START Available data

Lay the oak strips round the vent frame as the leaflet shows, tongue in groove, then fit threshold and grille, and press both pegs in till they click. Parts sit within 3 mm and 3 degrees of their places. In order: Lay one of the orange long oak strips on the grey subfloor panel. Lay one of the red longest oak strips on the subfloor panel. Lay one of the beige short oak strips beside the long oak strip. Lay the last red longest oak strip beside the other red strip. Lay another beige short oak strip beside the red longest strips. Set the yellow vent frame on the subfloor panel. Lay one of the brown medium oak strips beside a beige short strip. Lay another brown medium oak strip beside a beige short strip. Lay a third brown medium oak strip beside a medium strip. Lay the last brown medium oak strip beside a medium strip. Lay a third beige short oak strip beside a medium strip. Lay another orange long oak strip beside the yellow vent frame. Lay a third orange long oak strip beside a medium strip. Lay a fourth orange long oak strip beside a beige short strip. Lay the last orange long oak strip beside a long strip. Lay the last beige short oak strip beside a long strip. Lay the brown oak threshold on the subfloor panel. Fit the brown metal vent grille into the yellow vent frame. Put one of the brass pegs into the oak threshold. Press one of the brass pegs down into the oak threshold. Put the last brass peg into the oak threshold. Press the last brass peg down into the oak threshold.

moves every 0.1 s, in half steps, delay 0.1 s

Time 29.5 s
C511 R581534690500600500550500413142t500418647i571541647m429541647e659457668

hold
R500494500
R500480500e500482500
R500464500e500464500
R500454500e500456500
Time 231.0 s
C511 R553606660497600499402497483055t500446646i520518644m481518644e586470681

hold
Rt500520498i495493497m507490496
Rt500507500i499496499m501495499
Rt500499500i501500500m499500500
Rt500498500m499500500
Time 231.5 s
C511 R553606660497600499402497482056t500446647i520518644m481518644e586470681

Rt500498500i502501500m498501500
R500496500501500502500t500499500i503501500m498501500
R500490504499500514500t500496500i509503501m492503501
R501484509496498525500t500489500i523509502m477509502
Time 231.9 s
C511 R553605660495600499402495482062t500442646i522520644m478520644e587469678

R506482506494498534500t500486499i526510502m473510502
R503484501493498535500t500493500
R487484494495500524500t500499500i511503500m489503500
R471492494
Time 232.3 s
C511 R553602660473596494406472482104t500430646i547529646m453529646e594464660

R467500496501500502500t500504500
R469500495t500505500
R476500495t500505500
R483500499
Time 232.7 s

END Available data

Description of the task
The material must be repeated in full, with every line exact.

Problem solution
Lay the oak strips round the vent frame as the leaflet shows, tongue in groove, then fit threshold and grille, and press both pegs in till they click. Parts sit within 3 mm and 3 degrees of their places. In order: Lay one of the orange long oak strips on the grey subfloor panel. Lay one of the red longest oak strips on the subfloor panel. Lay one of the beige short oak strips beside the long oak strip. Lay the last red longest oak strip beside the other red strip. Lay another beige short oak strip beside the red longest strips. Set the yellow vent frame on the subfloor panel. Lay one of the brown medium oak strips beside a beige short strip. Lay another brown medium oak strip beside a beige short strip. Lay a third brown medium oak strip beside a medium strip. Lay the last brown medium oak strip beside a medium strip. Lay a third beige short oak strip beside a medium strip. Lay another orange long oak strip beside the yellow vent frame. Lay a third orange long oak strip beside a medium strip. Lay a fourth orange long oak strip beside a beige short strip. Lay the last orange long oak strip beside a long strip. Lay the last beige short oak strip beside a long strip. Lay the brown oak threshold on the subfloor panel. Fit the brown metal vent grille into the yellow vent frame. Put one of the brass pegs into the oak threshold. Press one of the brass pegs down into the oak threshold. Put the last brass peg into the oak threshold. Press the last brass peg down into the oak threshold.

moves every 0.1 s, in half steps, delay 0.1 s

Time 29.5 s
C511 R581534690500600500550500413142t500418647i571541647m429541647e659457668

hold
R500494500
R500480500e500482500
R500464500e500464500
R500454500e500456500
Time 231.0 s
C511 R553606660497600499402497483055t500446646i520518644m481518644e586470681

hold
Rt500520498i495493497m507490496
Rt500507500i499496499m501495499
Rt500499500i501500500m499500500
Rt500498500m499500500
Time 231.5 s
C511 R553606660497600499402497482056t500446647i520518644m481518644e586470681

Rt500498500i502501500m498501500
R500496500501500502500t500499500i503501500m498501500
R500490504499500514500t500496500i509503501m492503501
R501484509496498525500t500489500i523509502m477509502
Time 231.9 s
C511 R553605660495600499402495482062t500442646i522520644m478520644e587469678

R506482506494498534500t500486499i526510502m473510502
R503484501493498535500t500493500
R487484494495500524500t500499500i511503500m489503500
R471492494
Time 232.3 s
C511 R553602660473596494406472482104t500430646i547529646m453529646e594464660

R467500496501500502500t500504500
R469500495t500505500
R476500495t500505500
R483500499
Time 232.7 s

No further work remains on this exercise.